Fri. Jul 10th, 2020

Microsoft still has not completely solved the Microsoft JET database engine vulnerability

2 min read

Microsoft’s routine security update released this month has fixed multiple security issues in the system, but the Microsoft JET database engine vulnerability has not been completely fixed.

Long ago, Trend Micro Labs found that the Microsoft JET vulnerability was reported to Microsoft, but Microsoft still did not take the initiative to fix the bug in a few months.

Until last month, Trend Micro automatically disclosed the details of the vulnerability, forcing Microsoft to routinely update this month to fix security vulnerabilities in Microsoft JET.

September Patch Tuesday

Microsoft is only mitigating rather than completely fixing the vulnerability:

According to the latest analysis, security sources found that the Microsoft JET engine released by Microsoft to fix microcode can only mitigate the impact of the vulnerability.

The vulnerability has not been completely fixed, that is, it can still be used.
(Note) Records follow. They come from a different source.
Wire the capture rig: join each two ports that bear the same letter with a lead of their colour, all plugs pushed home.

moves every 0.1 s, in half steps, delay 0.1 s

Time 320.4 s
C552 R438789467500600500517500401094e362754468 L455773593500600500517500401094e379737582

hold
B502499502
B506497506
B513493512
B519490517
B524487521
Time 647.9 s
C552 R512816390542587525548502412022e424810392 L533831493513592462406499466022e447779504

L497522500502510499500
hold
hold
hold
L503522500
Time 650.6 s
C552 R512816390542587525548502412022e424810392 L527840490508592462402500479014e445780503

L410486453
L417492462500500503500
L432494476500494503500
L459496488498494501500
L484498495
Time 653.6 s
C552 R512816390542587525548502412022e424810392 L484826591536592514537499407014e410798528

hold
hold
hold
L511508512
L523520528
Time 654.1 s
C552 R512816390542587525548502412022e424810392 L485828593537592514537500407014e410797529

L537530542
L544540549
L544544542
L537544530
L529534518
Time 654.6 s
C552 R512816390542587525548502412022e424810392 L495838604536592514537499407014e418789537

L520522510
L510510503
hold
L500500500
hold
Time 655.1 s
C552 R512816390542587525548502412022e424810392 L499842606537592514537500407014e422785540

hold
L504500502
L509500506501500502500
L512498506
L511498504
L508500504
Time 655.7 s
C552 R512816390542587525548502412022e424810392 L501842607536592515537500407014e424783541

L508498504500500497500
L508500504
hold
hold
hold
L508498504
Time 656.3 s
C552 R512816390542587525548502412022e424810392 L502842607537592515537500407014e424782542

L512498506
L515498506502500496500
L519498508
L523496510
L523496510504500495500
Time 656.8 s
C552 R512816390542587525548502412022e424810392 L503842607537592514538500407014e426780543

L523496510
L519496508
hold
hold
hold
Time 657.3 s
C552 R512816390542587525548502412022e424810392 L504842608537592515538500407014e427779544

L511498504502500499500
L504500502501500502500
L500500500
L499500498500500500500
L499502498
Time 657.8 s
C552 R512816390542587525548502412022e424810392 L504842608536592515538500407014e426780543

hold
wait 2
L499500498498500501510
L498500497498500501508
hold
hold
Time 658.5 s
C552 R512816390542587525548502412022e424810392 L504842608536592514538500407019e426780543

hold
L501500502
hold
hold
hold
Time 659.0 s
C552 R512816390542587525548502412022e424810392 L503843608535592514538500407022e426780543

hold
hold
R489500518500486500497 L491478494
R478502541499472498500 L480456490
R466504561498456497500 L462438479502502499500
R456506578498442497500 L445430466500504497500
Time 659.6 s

Microsoft JET is a widely used document database engine.

An attacker can exploit the vulnerability of Microsoft JET to execute arbitrary code remotely, so the weakness is relatively severe regarding harm.

Microsoft’s fix destroys the researcher’s plan:

After the vulnerability was released last month, Acros Security has provided an interim patch that allows users to fix the database engine after installing the patch completely.

Unfortunately, Microsoft’s microcode update this time not only did not completely fix the vulnerability but also destroyed the fixes that Acros Security provided to users.

Acros Security said it would reopen the vulnerabilities that were fixed after installing Microsoft’s latest cumulative update, which has to be supposed to be ironic.

What exactly is Microsoft doing:

First, Trend Micro found the vulnerability to expose the weakness for four months altogether, that is, Microsoft did not fix the vulnerability in four months.

It’s hard to guess what Microsoft is doing is not fixing the vulnerability, but from this micro-code update, it can be seen that Microsoft seems to be in a hurry.

So if Microsoft didn’t have time to fix the vulnerability, it might be that there were other problems. Maybe Microsoft wanted to solve the problem once.